Je pourrais en raconter des choses sur cette expérience d’une jeune fille qui partage la route avec 14 adultes à la retraite ( !) : j’y ai appris que les voyages organisés n’étaient pas ma tasse de thé, que la lecture pouvait me faire manquer de magnifiques couchers de soleil (Anne Frank a bouleversé ma vie cet été-là), qu’on pouvait faire une psychose en plein autoroute – oui, une des dames du groupe a vécu là-bas la pure épreuve de sa vie, j’en ai été témoin et cela m’a évidemment maquée - .... Au delà de tout, j’ai voyagé avec mon père ! J’ai appris un tas de choses, visité des lieux magnifiques, vécu des moments magiques.
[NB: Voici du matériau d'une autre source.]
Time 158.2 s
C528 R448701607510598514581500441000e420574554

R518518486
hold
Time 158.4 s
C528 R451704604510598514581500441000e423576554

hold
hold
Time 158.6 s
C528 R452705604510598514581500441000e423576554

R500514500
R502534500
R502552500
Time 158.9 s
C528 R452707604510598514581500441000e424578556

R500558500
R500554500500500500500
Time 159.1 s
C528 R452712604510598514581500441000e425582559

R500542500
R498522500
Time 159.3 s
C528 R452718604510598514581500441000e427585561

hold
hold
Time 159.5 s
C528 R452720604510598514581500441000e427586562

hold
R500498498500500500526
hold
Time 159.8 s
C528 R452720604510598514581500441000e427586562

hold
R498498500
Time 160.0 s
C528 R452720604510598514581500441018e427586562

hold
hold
En particulier, la visite de Delphes m’avait enthousiasmée (le mot enthousiasme vient d’ailleurs de cette idée d’être « possédé » par un dieu, telle la Pythie de Delphes !). Mon père et moi nous plaisions à raconter, quelques années plus tard, que le Machu Picchu et Delphes étaient les deux nombrils du monde (selon les mythologies grecque et inca – bon on triche un peu, c’est Cuzco et non le Machu!) à visiter absolument pour l’émotion et la beauté à couper le souffle de ces sites à flanc de montagne.
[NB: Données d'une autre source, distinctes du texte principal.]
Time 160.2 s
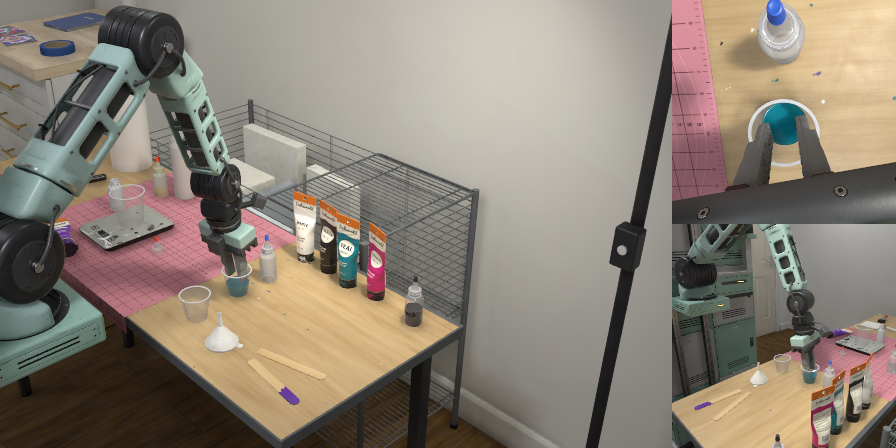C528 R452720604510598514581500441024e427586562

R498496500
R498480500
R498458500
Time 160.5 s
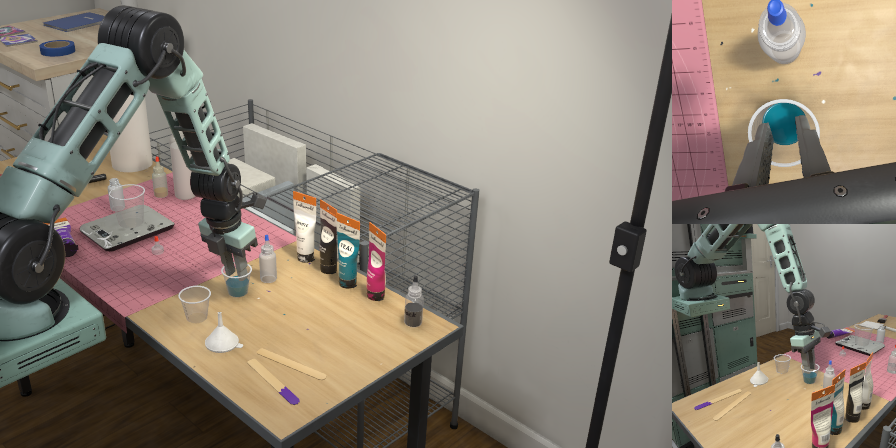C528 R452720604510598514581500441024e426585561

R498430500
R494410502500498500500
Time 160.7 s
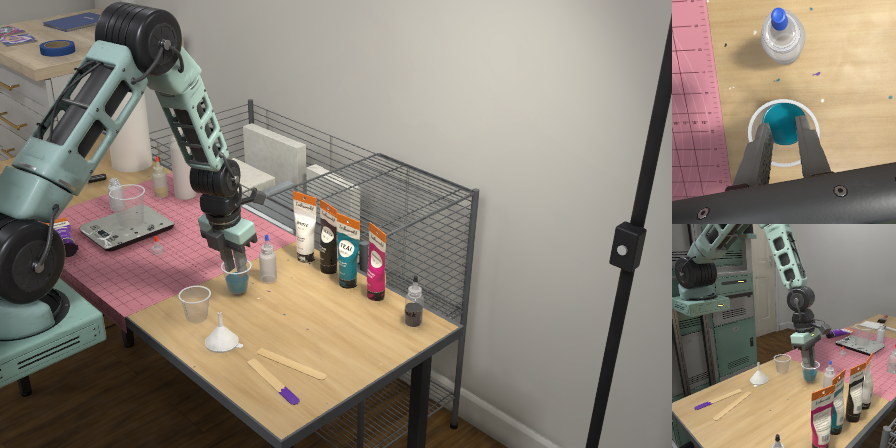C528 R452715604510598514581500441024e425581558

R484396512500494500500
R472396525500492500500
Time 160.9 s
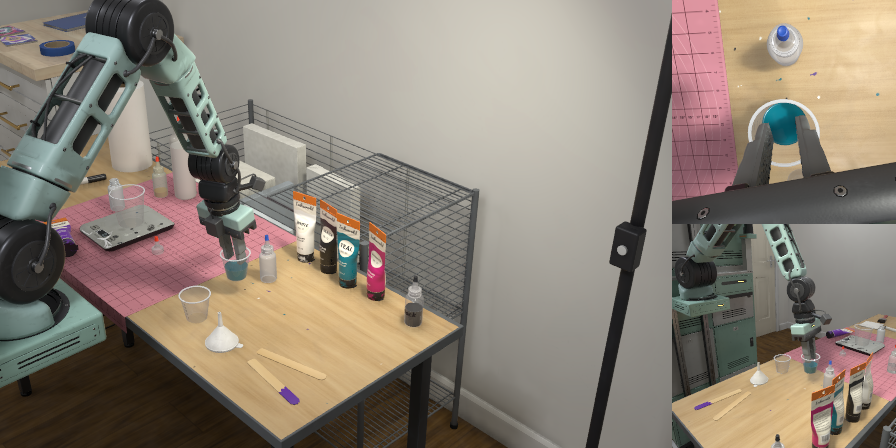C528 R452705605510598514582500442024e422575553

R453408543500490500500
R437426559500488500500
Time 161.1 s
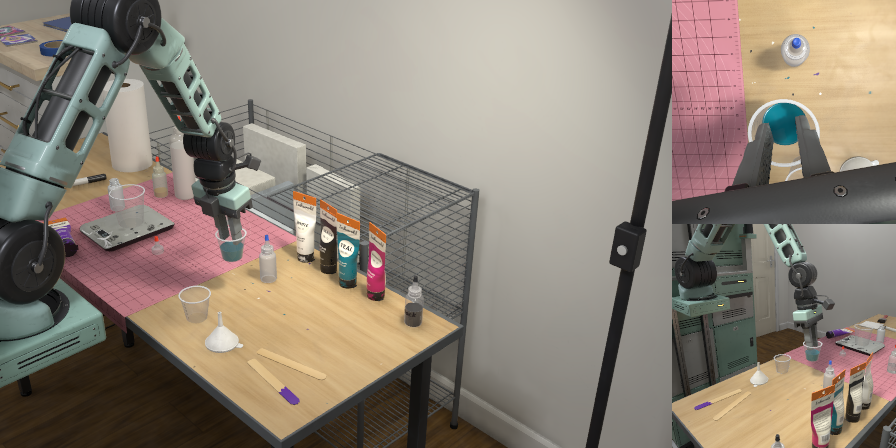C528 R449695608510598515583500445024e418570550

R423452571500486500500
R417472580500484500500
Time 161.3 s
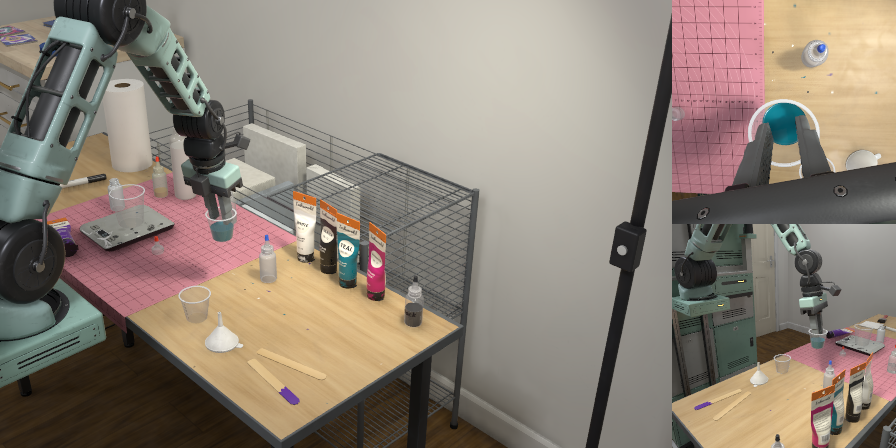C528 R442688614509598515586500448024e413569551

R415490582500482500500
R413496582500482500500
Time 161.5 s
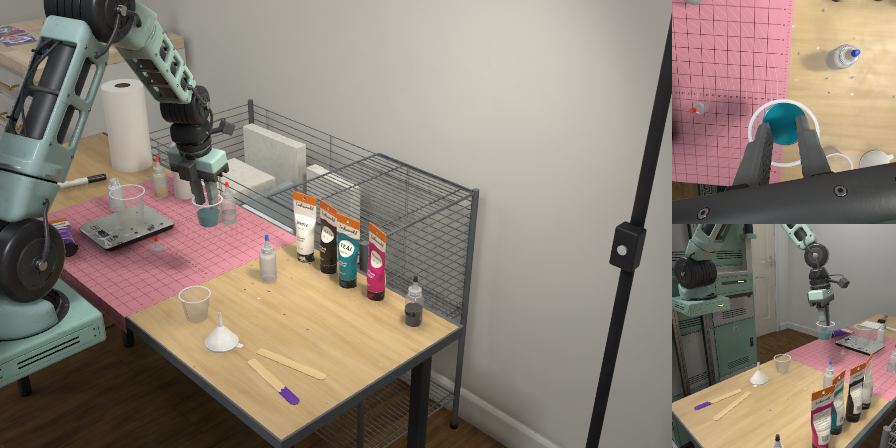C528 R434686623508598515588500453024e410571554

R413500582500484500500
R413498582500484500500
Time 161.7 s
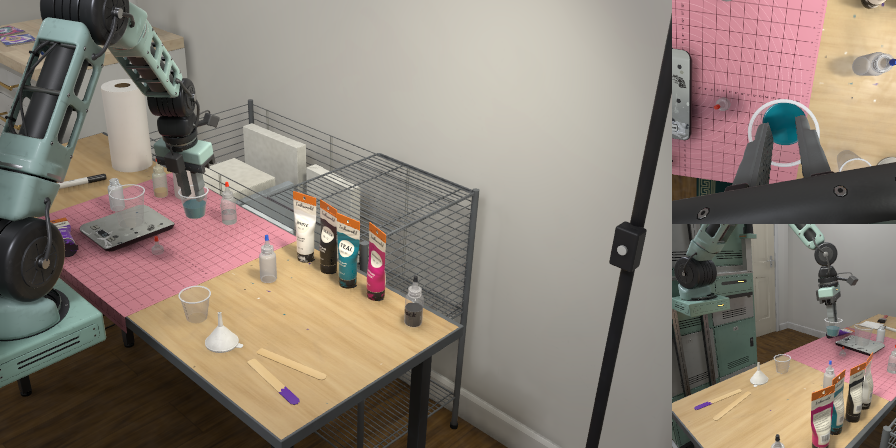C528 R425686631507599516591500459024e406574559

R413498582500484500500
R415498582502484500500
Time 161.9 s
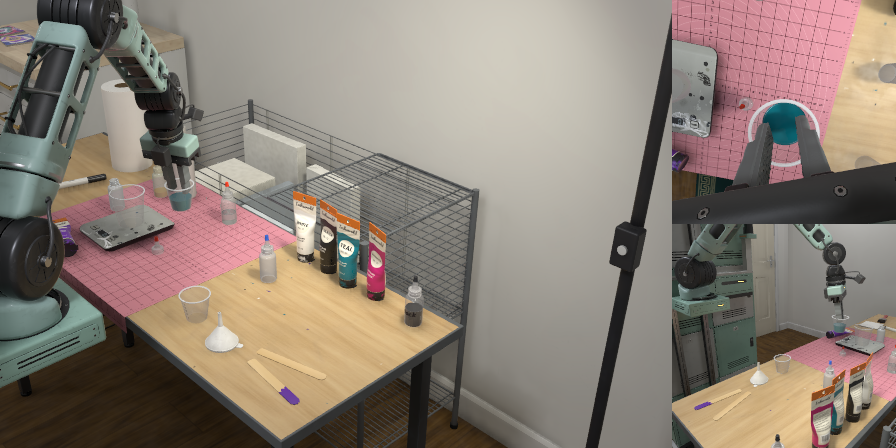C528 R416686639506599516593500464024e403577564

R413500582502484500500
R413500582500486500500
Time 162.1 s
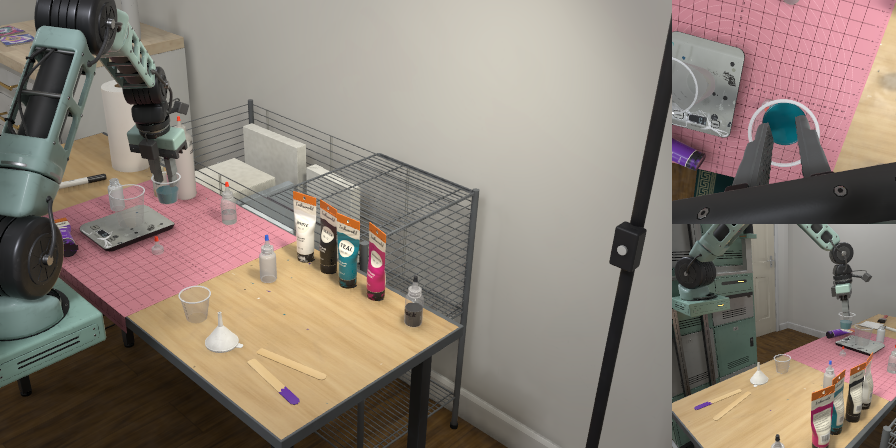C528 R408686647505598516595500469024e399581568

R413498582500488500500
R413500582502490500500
Hiver 1992 (j’ai 18 ans) : je suis un cours d’atelier littéraire au Cégep de Saint-Laurent. L’exercice de la semaine consiste à raconter un événement où nous avons expérimenté le coup de la madeleine dans le thé de Proust : être projeté dans le passé au contact d’un son, d’une odeur, d’une vision... Je décide alors de raconter mon passage à Delphes comme souvenir rappelé à moi par des images de la Guerre du Golfe de 1991 ! Été 2008 (J’ai 34 ans, ouch !): Voici, ci-dessous, le texte rédigé en 1992. J’en avais un souvenir un peu trop flatteur (peut-être parce que je me rappelais le commentaire du prof : « j’ai bien cherché à mettre « du rouge partout », mais mon crayon est resté en suspens, pris au charme de la beauté hellène »), mais je ne le retoucherai pas (même si c’est tentant, et ce, à plusieurs reprises). Le voici, à l’état brut, si on veut !
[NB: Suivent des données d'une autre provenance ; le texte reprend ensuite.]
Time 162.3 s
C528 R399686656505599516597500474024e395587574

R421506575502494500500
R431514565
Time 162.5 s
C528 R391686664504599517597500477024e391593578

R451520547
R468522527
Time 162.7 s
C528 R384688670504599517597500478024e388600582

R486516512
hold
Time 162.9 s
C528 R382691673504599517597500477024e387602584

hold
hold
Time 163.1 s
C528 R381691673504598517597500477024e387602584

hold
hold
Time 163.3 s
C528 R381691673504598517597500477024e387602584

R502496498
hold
Depuis la tranquillité de mon salon, j’observais avec dégoût à la télévision le avions américains raser le désert de l’Irak et lancer sans compter des milliers de bombes. Dès le début de la guerre, j’avais été scandalisée, horrifiée et je marchais dans les rues pour la paix tous les jours. Mais aujourd’hui, c’était différent. Je me sentais profondément déragée, instable, et j’avais un certain mal au cœur. Tout cela à la vue d’une image, pourtant semblable à toutes les autres, celle d’un avion tout noir au nez pointu comme celui d’un aigle. Je n’arrivais pas à comprendre pourquoi un jet américain parmi tous ceux qu’on voyait à la pelle chaque jour dans les médias ne faisait un tel effet. Je finis par oublier cette sensation de déjà-vu et continuai à vaquer à mes occupations. Ce ne fut que plusieurs heures plus tard que je me rappelai.
Je feuilletais les photos d’un voyage en Grèce datant de plusieurs années. Olympie, Mycènes, Épidaure, et enfin, Delphes... Delphes, un endroit de toute beauté où tout mon petit groupe d’amis québécois avait eu le souffle coupé par l’enchantement qui s’en dégageait. La mythologie raconte qu’on lança deux aigles dans le ciel afin de découvrir le nombril du monde, qui serait désigné au-dessous de l’endroit où les grands oiseaux se rencontreraient ; il s’avéra que la rencontre se fit à Delphes !
Les cigarettes tombaient des mains des fumeurs, les appareils photos se balançaient aux cous des touristes. La grande plaine d’oliviers semblait se soulever, les hautes montagnes s’y enfoncer. Les derniers vestiges du temple antique attendaient derrière nous. Je me souviens, une copine me dit plus tard : voilà, maintenant que j’ai vu Delphes, je pourrai croire à n’importe quoi !
Un bruit assourdissant nous tira brusquement de notre rêverie. Le temps d’une seconde, un avion militaire pareil à celui que je vis à la télévision traversa la vallée sereine et féerique comme un éclair noir.
Note : les photos datent de ce voyage. Ça paraît, hein ? J’utilisais un appareil épouvantable ! Mais bon, j’ai des souvenirs, dont cette photo avec mon père (ci-dessus) que j’affectionne tout particulièrement.